Parmesan (Parmigiano Reggiano, /it/) is an Italian hard, granular cheese produced from cow's milk and aged at least 12 months. It is a grana-type cheese, along with Grana Padano, the historic Granone Lodigiano, and others.

The term Parmesan may refer to either Parmigiano Reggiano or, when outside the European Union and Lisbon Agreement countries, a locally produced imitation.

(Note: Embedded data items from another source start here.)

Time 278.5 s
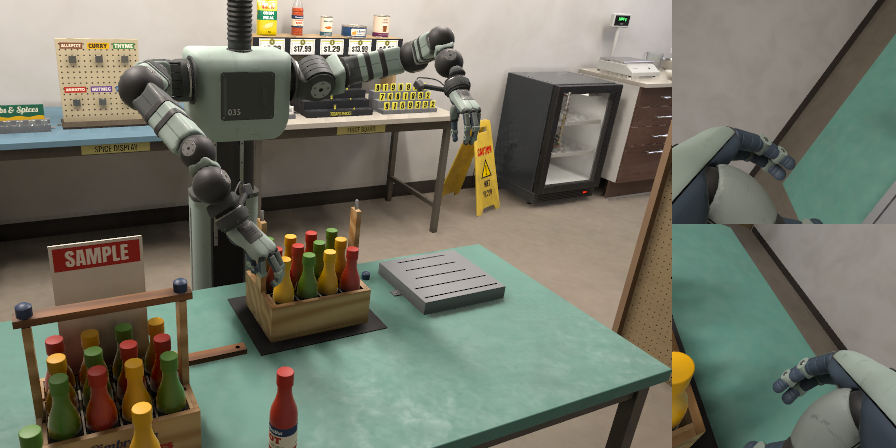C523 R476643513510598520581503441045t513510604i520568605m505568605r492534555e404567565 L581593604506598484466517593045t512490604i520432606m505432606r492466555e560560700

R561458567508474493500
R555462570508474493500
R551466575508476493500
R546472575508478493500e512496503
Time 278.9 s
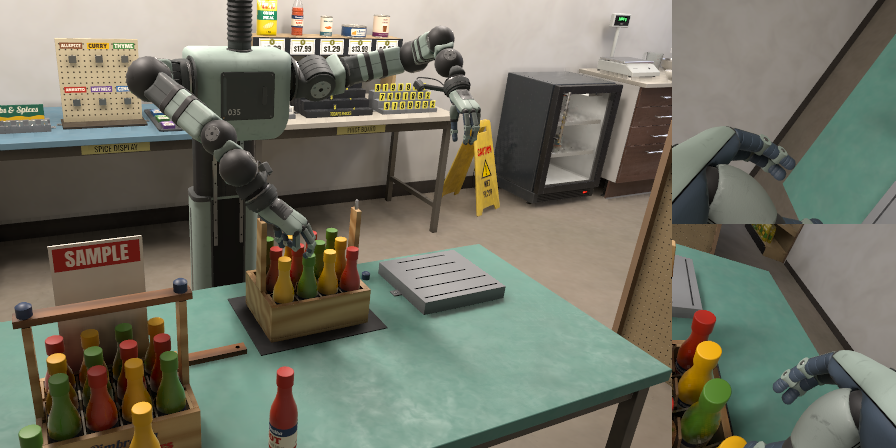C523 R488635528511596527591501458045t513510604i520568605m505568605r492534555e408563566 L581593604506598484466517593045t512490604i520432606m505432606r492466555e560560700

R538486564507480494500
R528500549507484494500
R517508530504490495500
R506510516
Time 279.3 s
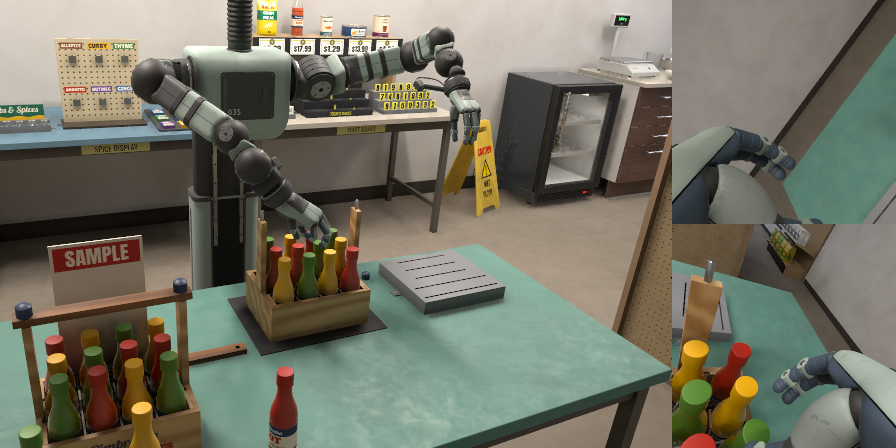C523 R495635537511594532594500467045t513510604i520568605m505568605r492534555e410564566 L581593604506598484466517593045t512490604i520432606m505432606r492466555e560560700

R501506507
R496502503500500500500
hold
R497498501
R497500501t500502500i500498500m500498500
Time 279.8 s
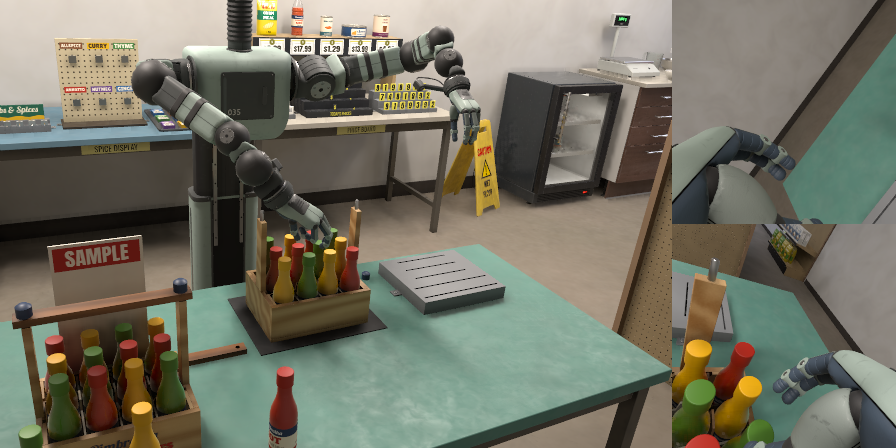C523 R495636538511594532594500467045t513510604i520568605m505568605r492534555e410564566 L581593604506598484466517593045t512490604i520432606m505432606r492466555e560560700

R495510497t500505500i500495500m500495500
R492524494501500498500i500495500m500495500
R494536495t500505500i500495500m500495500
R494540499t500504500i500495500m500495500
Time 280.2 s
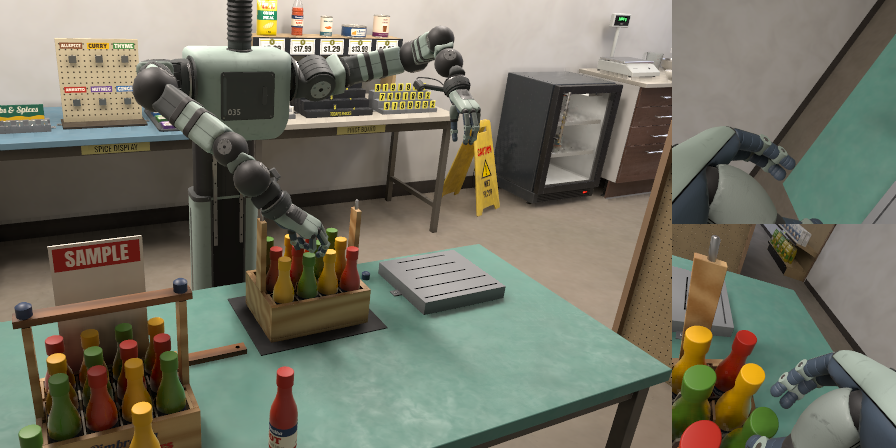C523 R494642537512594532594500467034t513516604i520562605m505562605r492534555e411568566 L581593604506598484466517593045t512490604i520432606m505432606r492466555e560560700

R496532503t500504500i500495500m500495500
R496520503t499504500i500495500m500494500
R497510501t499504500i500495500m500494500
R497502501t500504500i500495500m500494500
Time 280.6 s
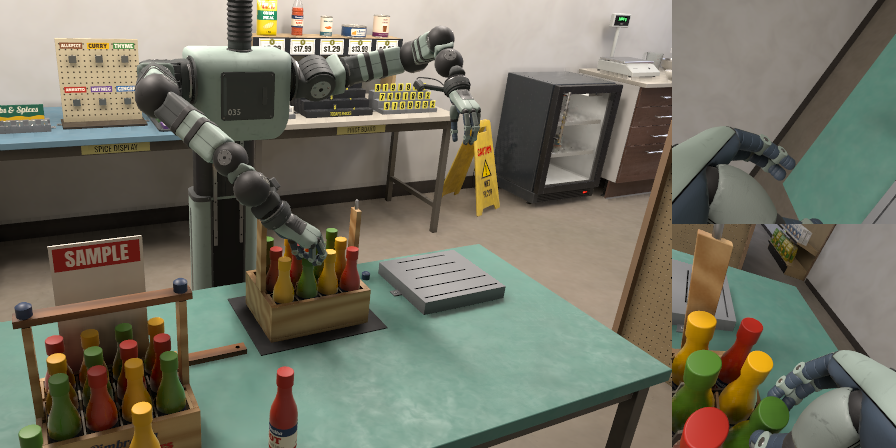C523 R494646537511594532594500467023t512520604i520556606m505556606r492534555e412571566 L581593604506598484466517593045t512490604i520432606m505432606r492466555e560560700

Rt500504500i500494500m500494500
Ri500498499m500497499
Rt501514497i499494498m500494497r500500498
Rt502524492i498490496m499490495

Parmigiano Reggiano is named after two of the areas which produce it, the Italian provinces of Parma and Reggio Emilia (Parmigiano is the Italian adjective for the city and province of Parma and Reggiano is the adjective for the province of Reggio Emilia); it is also produced in the part of Bologna west of the River Reno and in Modena (all of the above being located in the Emilia-Romagna region), as well as in the part of Mantua (Lombardy) on the south bank of the River Po.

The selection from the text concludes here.